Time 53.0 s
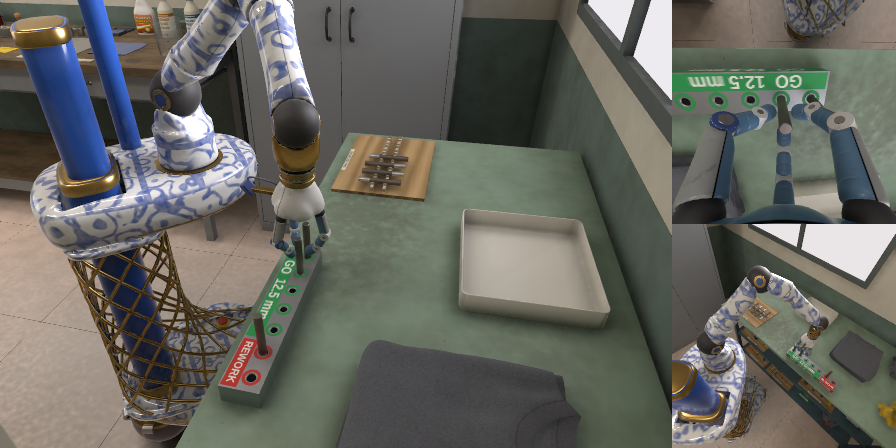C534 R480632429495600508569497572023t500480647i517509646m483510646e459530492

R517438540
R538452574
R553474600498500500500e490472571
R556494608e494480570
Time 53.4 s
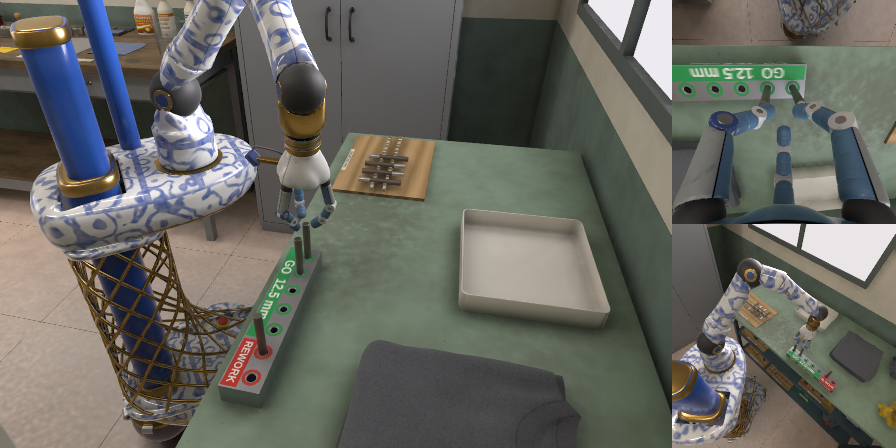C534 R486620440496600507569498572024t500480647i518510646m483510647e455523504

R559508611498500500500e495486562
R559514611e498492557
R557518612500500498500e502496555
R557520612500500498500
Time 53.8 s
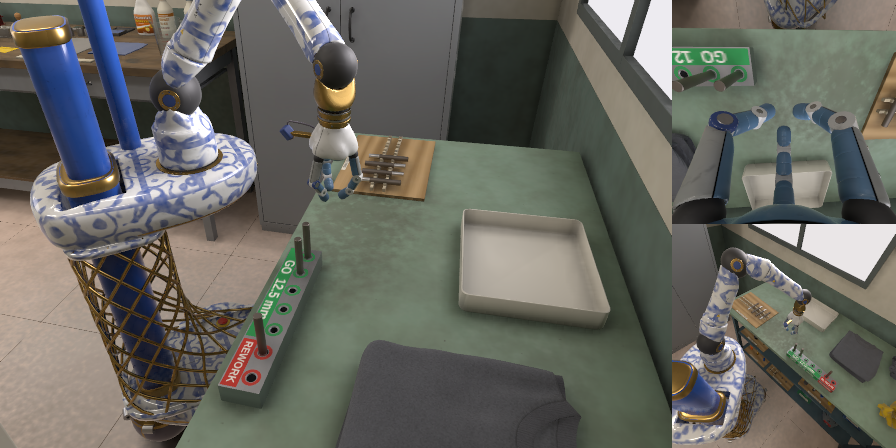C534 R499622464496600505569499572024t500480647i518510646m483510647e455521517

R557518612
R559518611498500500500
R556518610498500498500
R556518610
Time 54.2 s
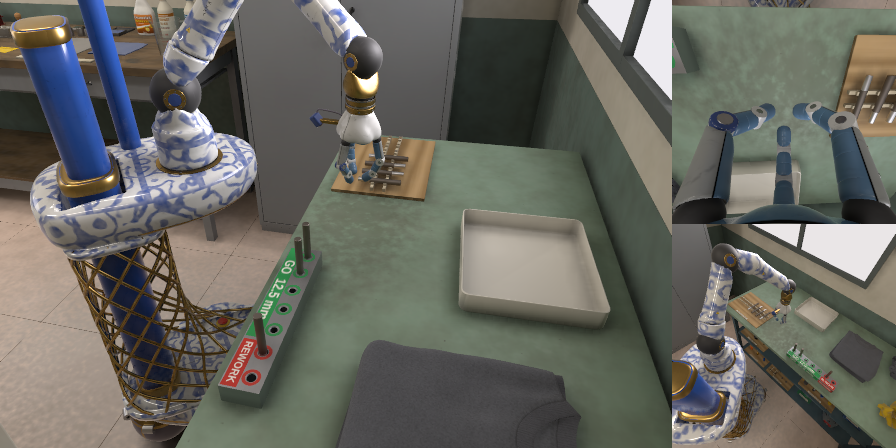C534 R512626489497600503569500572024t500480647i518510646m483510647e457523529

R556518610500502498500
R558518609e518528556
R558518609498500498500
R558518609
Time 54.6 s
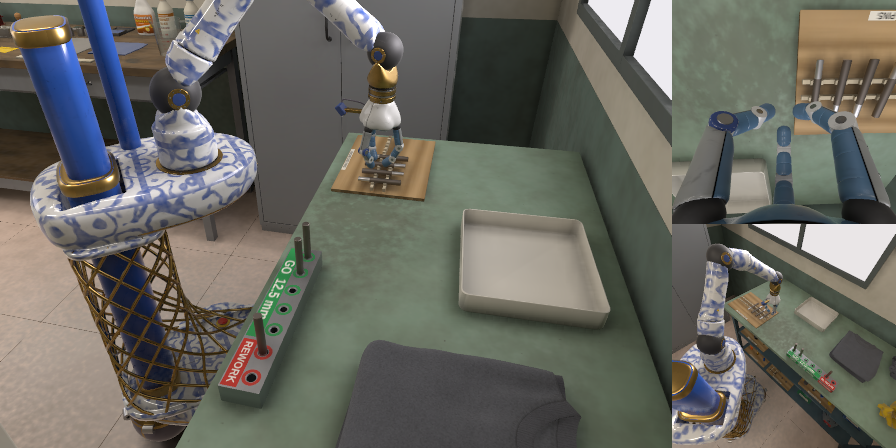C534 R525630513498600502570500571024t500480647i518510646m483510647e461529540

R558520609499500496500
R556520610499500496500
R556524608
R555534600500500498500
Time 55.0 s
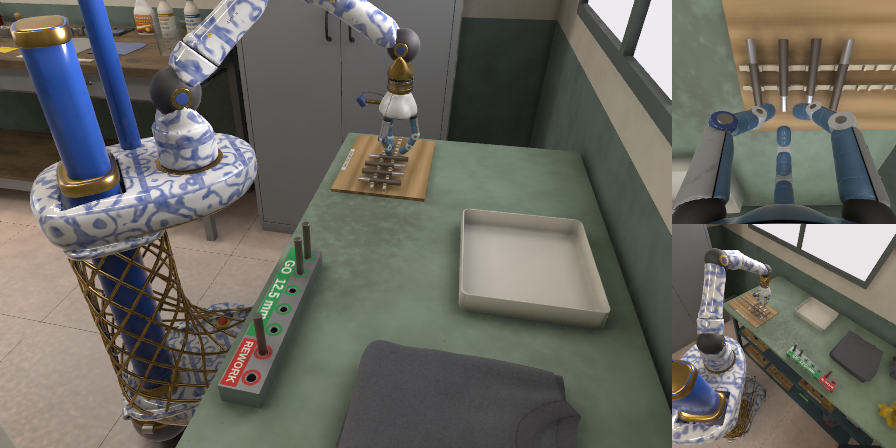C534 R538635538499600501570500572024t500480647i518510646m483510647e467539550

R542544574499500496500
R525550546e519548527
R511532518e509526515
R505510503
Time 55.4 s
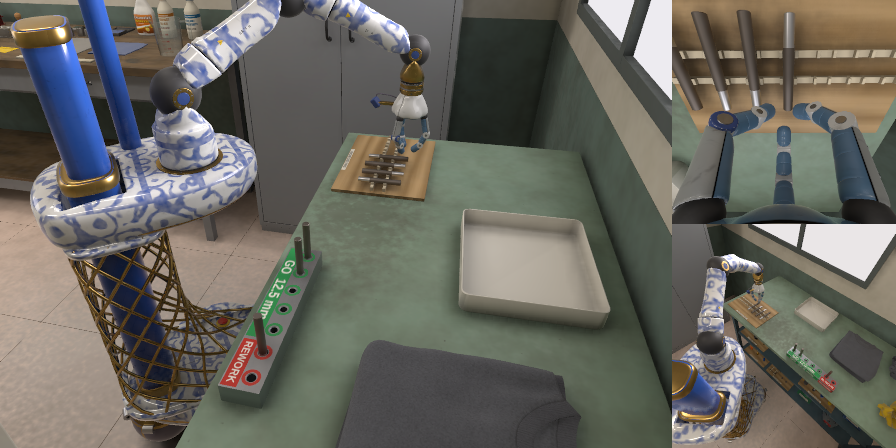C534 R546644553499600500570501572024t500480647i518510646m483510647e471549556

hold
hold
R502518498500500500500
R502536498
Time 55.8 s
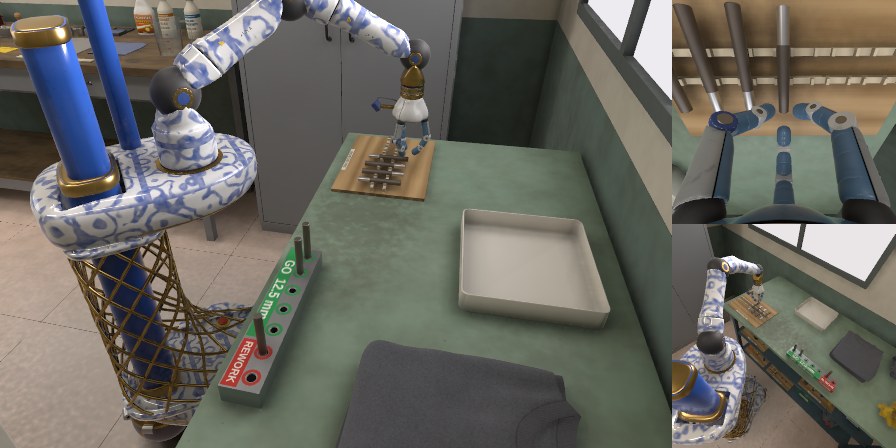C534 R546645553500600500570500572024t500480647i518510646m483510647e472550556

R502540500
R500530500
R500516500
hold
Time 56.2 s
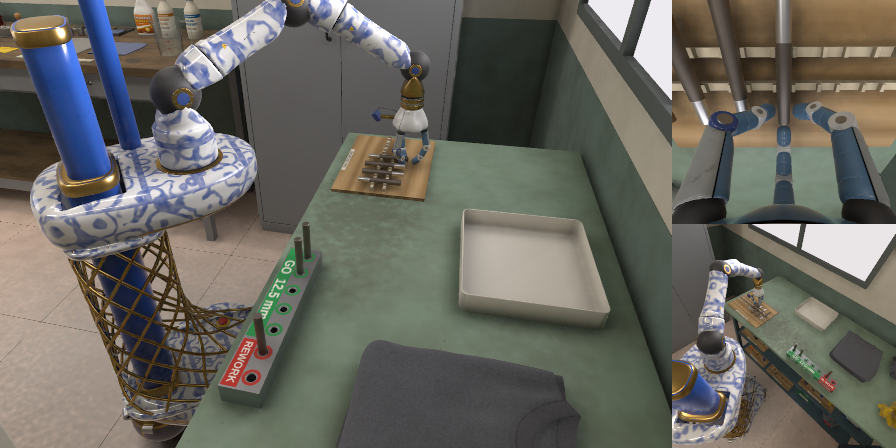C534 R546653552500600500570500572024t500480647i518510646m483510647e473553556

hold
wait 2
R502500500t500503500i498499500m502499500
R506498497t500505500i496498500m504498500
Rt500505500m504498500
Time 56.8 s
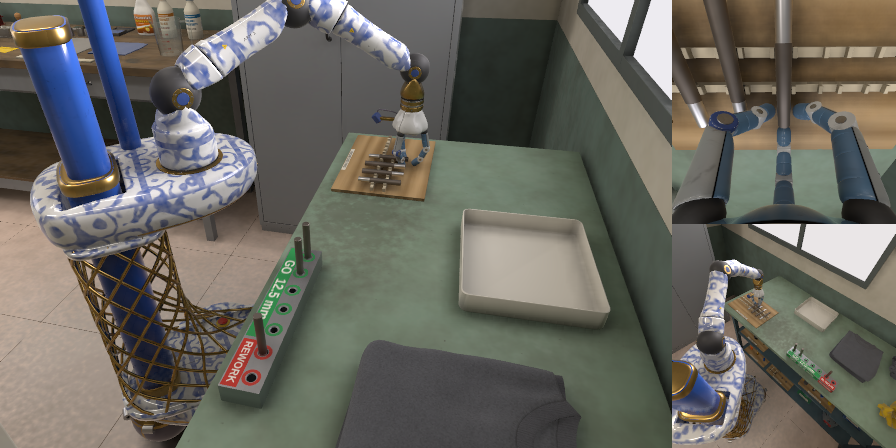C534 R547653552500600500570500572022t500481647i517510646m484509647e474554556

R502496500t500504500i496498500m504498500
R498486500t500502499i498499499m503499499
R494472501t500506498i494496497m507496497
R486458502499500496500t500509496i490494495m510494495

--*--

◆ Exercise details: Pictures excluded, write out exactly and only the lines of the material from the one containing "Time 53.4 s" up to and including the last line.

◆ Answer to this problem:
Time 53.4 s
C534 R486620440496600507569498572024t500480647i518510646m483510647e455523504

R559508611498500500500e495486562
R559514611e498492557
R557518612500500498500e502496555
R557520612500500498500
Time 53.8 s
C534 R499622464496600505569499572024t500480647i518510646m483510647e455521517

R557518612
R559518611498500500500
R556518610498500498500
R556518610
Time 54.2 s
C534 R512626489497600503569500572024t500480647i518510646m483510647e457523529

R556518610500502498500
R558518609e518528556
R558518609498500498500
R558518609
Time 54.6 s
C534 R525630513498600502570500571024t500480647i518510646m483510647e461529540

R558520609499500496500
R556520610499500496500
R556524608
R555534600500500498500
Time 55.0 s
C534 R538635538499600501570500572024t500480647i518510646m483510647e467539550

R542544574499500496500
R525550546e519548527
R511532518e509526515
R505510503
Time 55.4 s
C534 R546644553499600500570501572024t500480647i518510646m483510647e471549556

hold
hold
R502518498500500500500
R502536498
Time 55.8 s
C534 R546645553500600500570500572024t500480647i518510646m483510647e472550556

R502540500
R500530500
R500516500
hold
Time 56.2 s
C534 R546653552500600500570500572024t500480647i518510646m483510647e473553556

hold
wait 2
R502500500t500503500i498499500m502499500
R506498497t500505500i496498500m504498500
Rt500505500m504498500
Time 56.8 s
C534 R547653552500600500570500572022t500481647i517510646m484509647e474554556

R502496500t500504500i496498500m504498500
R498486500t500502499i498499499m503499499
R494472501t500506498i494496497m507496497
R486458502499500496500t500509496i490494495m510494495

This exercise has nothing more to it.